Historically the position of the common law courts was almost completely the opposite of your proposition. The civil action for breach of statutory duty is usually traced back to the second Statute of Westminster in 1285, c 50. Comyn’s Digest, tit Action upon Statute F, is a 17th century text source for the availability of an action by an individual who suffers damage caused by the breach of a statute:

[T]hat in every case where a statute enacts or prohibits a thing for the benefit of a person, he shall have a remedy upon the same statute for the thing enacted for his advantage, or for the recompense of a wrong done to him contrary to the said law.

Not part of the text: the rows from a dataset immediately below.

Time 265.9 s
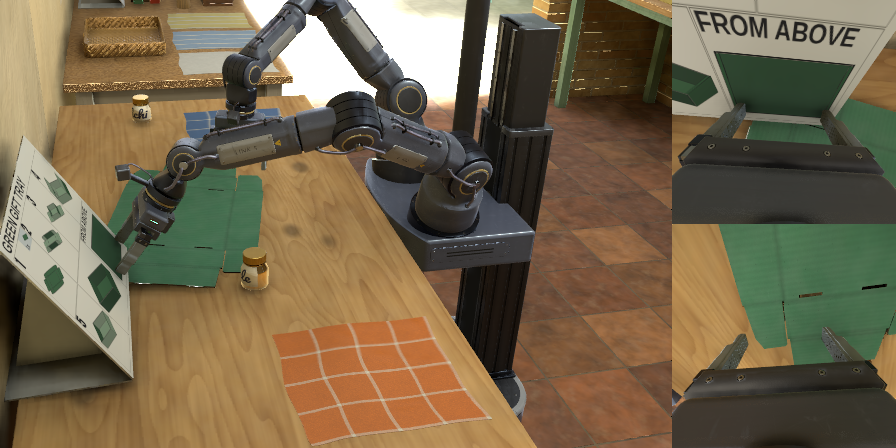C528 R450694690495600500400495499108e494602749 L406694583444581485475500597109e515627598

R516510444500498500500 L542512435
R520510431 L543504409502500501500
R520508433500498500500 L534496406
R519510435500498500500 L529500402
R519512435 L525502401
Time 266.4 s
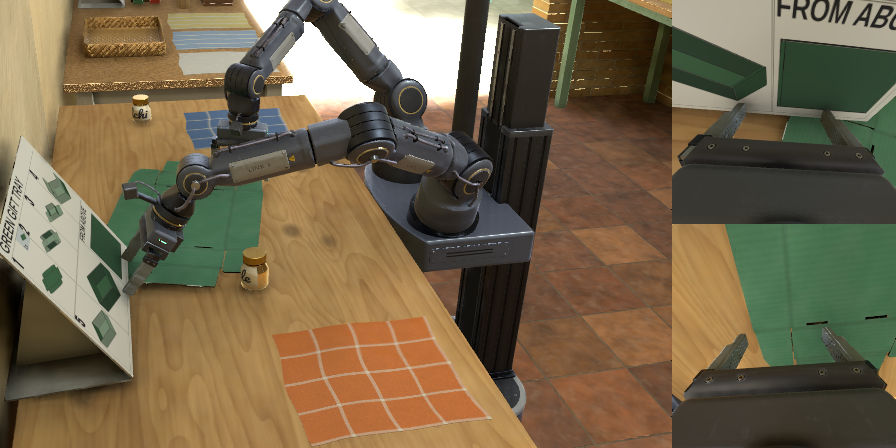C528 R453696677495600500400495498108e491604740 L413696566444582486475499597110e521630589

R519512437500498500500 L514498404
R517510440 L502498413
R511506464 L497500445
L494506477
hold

Comments to that effect can be found later in Couch v Steel, (1854) 3 E & B 402, 118 ER 1193, per Lord Campbell CJ at 411; Groves v Lord Wimborne [1898] 2 QB 402 at 407 per A L Smith LJ; and even in as relatively late a case as Monk v Warby [1935] 1 K B 75, where Greer LJ said at 81: “prima facie a person who has been injured by the breach of a statute has a right to recover damages from the person committing it unless it can be established by considering the whole of the Act that no such right was intended to be given”.

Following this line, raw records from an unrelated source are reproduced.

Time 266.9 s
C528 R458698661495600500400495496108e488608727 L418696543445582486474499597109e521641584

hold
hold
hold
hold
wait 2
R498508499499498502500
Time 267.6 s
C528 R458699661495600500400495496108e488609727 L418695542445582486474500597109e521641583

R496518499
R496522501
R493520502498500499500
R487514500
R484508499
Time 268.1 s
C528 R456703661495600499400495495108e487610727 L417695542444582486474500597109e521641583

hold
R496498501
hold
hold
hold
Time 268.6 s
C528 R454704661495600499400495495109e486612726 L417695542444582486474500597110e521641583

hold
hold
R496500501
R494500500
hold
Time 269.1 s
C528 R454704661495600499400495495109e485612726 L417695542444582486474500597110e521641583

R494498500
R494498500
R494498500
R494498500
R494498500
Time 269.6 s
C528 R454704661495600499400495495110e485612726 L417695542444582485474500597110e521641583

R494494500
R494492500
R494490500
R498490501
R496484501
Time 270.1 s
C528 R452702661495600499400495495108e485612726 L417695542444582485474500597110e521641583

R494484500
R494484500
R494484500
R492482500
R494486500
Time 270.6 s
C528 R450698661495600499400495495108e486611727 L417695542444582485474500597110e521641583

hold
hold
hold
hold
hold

However, from the middle of the 19th century courts started to qualify this proposition, and in the end moved closer to your initial proposition. The authority for this starting point is often identified as the dictum of Lord Tenterden CJ in Doe d Bishop of Rochester (Murray) v Bridges (1831) 1 B & Ad 847; 109 ER 1001; [1824-1834] All ER Rep 167 at 170:

Where an Act creates an obligation, and enforces the performance in a specified manner, we take it to be a general rule that performance cannot be enforced in any other manner.

That case was not one involving the question of a civil action for breach of statutory duty; in fact it was a property case involving a lease, and it represents what might be thought of as the worst tendency of the common law courts to rely on the “letter of the law”. The then Bishop of Rochester’s predecessor had granted a lease to the Earl of Romney which was found “with some reluctance” (as even Lord Tenterden put it) to be voidable, simply on the basis that a formal obligation to pay an amount in lieu of land tax had not been included in the written lease; this despite the fact that the money had in fact been paid for 16 years! Nevertheless, the words of Lord Tenterden continue to form the starting point for the courts today in considering a new claim that a breach of statutory duty is actionable, outside Canada.

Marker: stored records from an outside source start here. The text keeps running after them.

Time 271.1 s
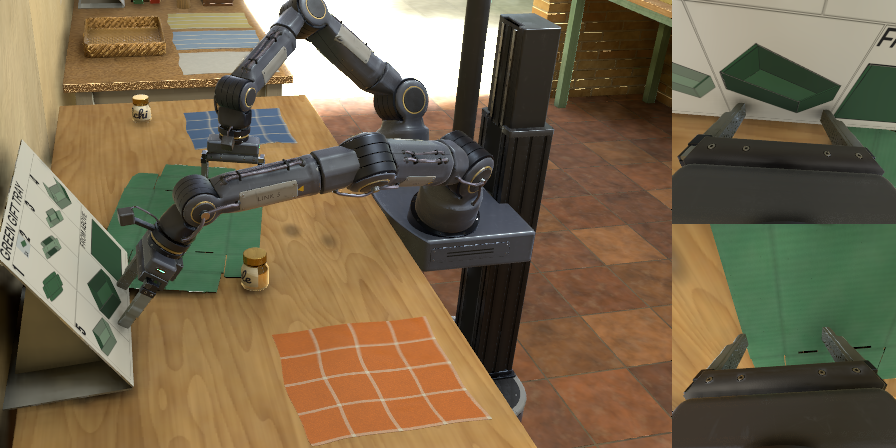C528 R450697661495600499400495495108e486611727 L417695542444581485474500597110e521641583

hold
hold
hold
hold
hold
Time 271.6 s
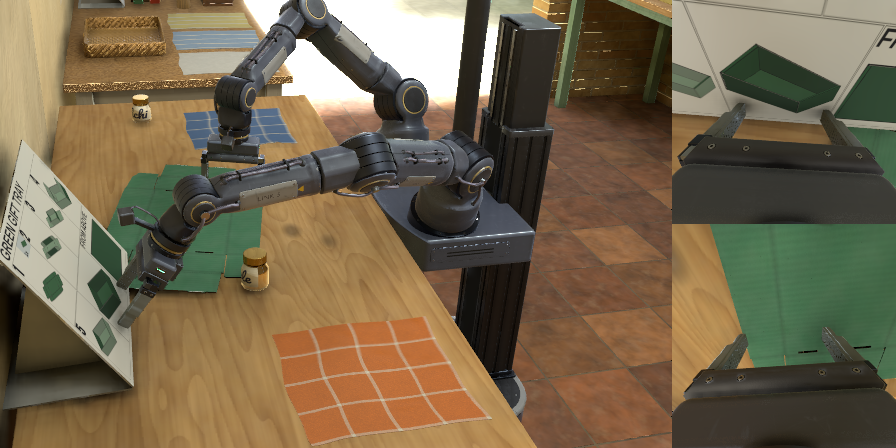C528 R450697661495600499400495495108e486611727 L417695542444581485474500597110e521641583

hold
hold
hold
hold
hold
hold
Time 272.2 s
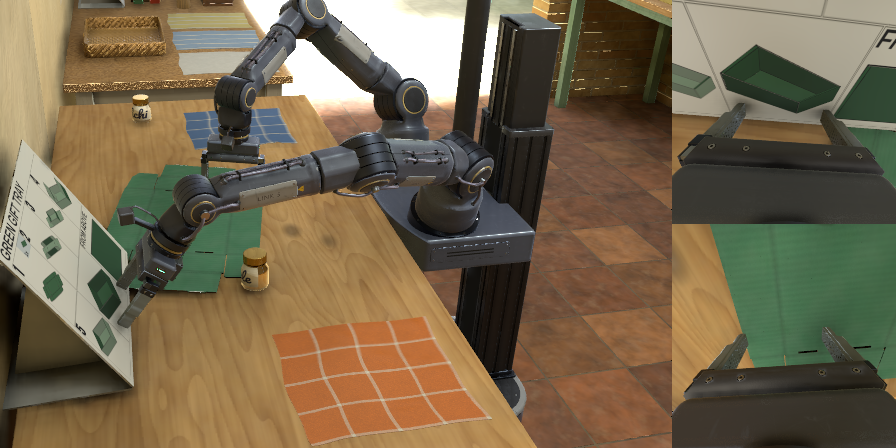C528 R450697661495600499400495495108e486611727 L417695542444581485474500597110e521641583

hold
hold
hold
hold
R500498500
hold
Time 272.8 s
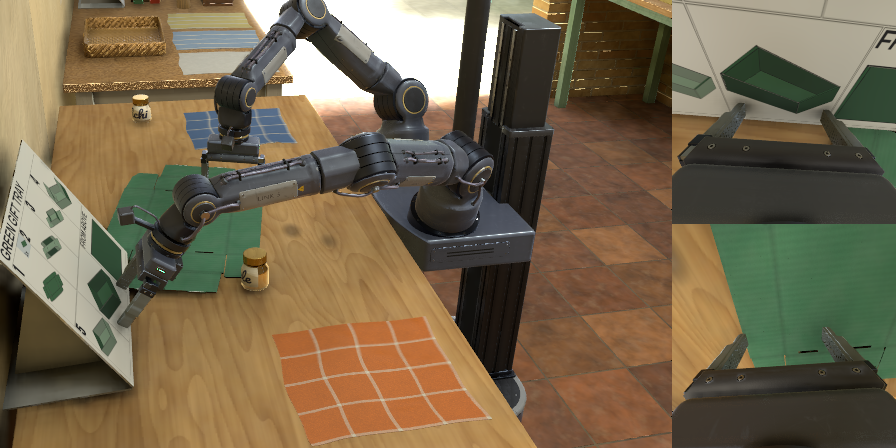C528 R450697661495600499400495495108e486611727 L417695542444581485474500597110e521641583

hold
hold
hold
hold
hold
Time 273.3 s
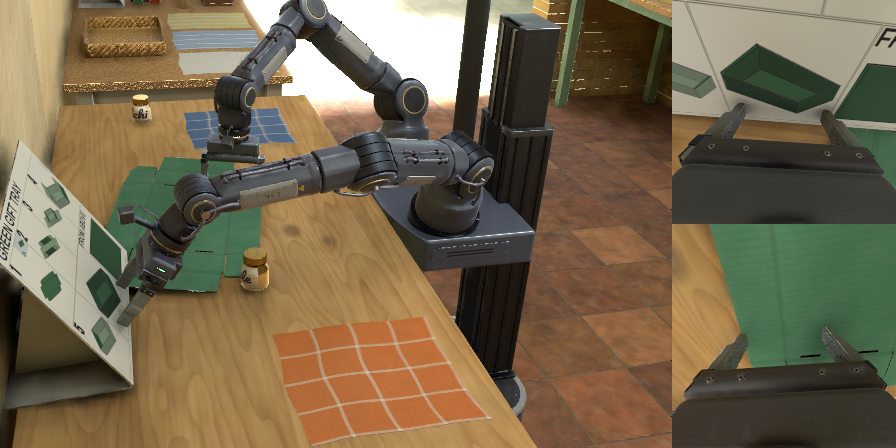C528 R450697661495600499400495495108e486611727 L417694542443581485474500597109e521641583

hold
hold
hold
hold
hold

For further academic writing on the subject I recommend K M Stanton, Breach of Statutory Duty in Tort, Modern Legal Studies (1986) at 2; K M Stanton et al, Statutory Torts (2003) at 17 (the 2003 work is a revision and expansion of the 1986 book); and ( though I can't objectively assert that it is worth reading) my article “Breach of Statutory Duty and Risk Management in Occupational Health and Safety Law: New Wine in Old Wineskins?” (2006) 14 Tort Law Review 79-104 (a copy of which I am happy to send to anyone who is interested.)

  

Regards
Neil Foster

Neil Foster
Newcastle Law School
Faculty of Business & Law
University of Newcastle
Callaghan NSW 2308
AUSTRALIA
ph 02 4921 7430
fax 02 4921 6931

 

>>> Jason Neyers 10/04/07 5:47 >>>

Dear Colleagues:

Is there any authority that stands for the proposition that there is no general private law right to recover for losses suffered as a result of a crime even where the plaintiff is the victim.

Is there any academic discussion of the point that is worth reading?